Was 7B, 14B und 70B bedeuten

Die Zahl im Modellnamen ist die Parameterzahl in Milliarden (B für billion): Ein 7B-Modell hat rund sieben Milliarden Gewichte. Unquantisiert (FP16) belegt jeder Parameter zwei Bytes — ein 7B-Modell also etwa 14 GB. Quantisierung drückt das auf einen Bruchteil: Das übliche Q4_K_M kommt mit rund 0,6 Bytes pro Parameter aus, ein 7B-Modell schrumpft damit auf etwa 4–5 GB — bei überraschend geringem Qualitätsverlust. Genau diese Rechnung stellt der Rechner oben für jede Modellklasse an, plus ein Aufschlag für Runtime und Kontextspeicher.

GPU, Apple Silicon oder CPU?

Eine dedizierte GPU ist am schnellsten, hat aber meist den knappsten Speicher — 8 bis 24 GB VRAM. Apple Silicon teilt sich einen großen gemeinsamen Speicher zwischen CPU und GPU, macOS reserviert davon per Voreinstellung aber nur einen Teil (Faustregel ~70 %) für die GPU. Reine CPU-Inferenz funktioniert mit genügend RAM ebenfalls — sie ist nur deutlich langsamer, weil hier die Speicherbandbreite des Systems zum Flaschenhals wird.
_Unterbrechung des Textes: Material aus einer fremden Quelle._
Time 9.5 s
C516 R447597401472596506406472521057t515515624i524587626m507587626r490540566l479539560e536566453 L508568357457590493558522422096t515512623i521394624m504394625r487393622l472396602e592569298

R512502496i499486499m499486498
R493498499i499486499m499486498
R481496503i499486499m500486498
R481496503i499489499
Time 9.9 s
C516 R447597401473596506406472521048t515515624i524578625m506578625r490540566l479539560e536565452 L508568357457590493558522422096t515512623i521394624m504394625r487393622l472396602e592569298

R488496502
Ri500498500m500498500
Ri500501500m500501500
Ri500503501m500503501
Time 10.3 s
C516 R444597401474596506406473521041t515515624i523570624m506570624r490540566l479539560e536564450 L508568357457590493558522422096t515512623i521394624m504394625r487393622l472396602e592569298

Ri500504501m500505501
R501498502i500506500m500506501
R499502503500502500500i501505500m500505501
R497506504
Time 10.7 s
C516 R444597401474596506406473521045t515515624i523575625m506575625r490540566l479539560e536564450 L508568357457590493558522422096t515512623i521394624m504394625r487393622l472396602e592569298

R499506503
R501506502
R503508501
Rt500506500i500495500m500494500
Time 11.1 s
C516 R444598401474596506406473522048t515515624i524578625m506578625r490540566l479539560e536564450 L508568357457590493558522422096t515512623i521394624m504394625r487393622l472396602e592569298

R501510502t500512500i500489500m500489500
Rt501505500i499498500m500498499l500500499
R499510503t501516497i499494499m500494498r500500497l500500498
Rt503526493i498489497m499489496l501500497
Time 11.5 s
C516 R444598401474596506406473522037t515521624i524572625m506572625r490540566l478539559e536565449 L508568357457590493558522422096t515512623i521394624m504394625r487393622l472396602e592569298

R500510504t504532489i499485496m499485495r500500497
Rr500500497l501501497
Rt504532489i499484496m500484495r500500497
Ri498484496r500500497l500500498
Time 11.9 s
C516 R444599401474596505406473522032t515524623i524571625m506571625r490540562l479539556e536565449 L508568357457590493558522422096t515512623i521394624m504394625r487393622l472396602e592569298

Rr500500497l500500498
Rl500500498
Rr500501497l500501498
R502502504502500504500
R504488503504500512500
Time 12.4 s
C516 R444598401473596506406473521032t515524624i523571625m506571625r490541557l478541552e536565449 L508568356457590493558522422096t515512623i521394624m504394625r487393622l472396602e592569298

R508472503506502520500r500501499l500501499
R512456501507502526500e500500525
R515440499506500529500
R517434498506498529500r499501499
Für den Einstieg ins Ausprobieren reicht sie trotzdem völlig.

Häufige Fragen

Wie genau sind die Schätzwerte?

Es sind Faustformeln, keine Messungen: Parameterzahl mal dokumentierte Bytes pro Parameter der GGUF-Quantisierung, plus Puffer für Runtime und Kontext. Ob ein Modell läuft, trifft die Schätzung zuverlässig — wie schnell es läuft und wie gut die Antworten sind, zeigt nur der eigene Test, etwa mit Ollama.

Was ist Quantisierung — und verliert das Modell dadurch viel?

Quantisierung speichert die Gewichte mit weniger Bits, etwa 4 statt 16. Das Modell wird dadurch drastisch kleiner und schneller ladbar. Beim üblichen Q4_K_M ist der Qualitätsverlust für die meisten Aufgaben kaum spürbar; erst aggressivere Stufen (Q3, Q2) werden merklich schlechter.

Mein Modell passt nicht ganz ins VRAM — geht es trotzdem?

Ja, Runtimes wie Ollama oder llama.cpp lagern dann einen Teil der Schichten in den System-RAM aus. Das funktioniert, kostet aber massiv Geschwindigkeit, weil jedes Token durch die ausgelagerten Schichten muss. Für den Alltag gilt: lieber eine Nummer kleiner oder stärker quantisiert wählen, dafür flüssig.

Warum zählt bei Apple Silicon nicht der ganze RAM?

CPU und GPU teilen sich dort denselben Speicher, macOS begrenzt den GPU-Anteil aber per Voreinstellung — als Faustregel auf rund 70 Prozent. Ein Mac mit 32 GB stellt der GPU also etwa 22 GB zur Verfügung. Dazu kommt, dass Betriebssystem und Apps ebenfalls Speicher brauchen.

Braucht Local AI zwingend eine NVIDIA-Grafikkarte?

Nein. NVIDIA hat mit CUDA die reifste Unterstützung, aber Ollama und llama.cpp laufen auch auf AMD-Karten (ROCm/Vulkan), auf Apple Silicon (Metal) und auf reiner CPU. Entscheidend bleibt in jedem Fall der verfügbare Speicher.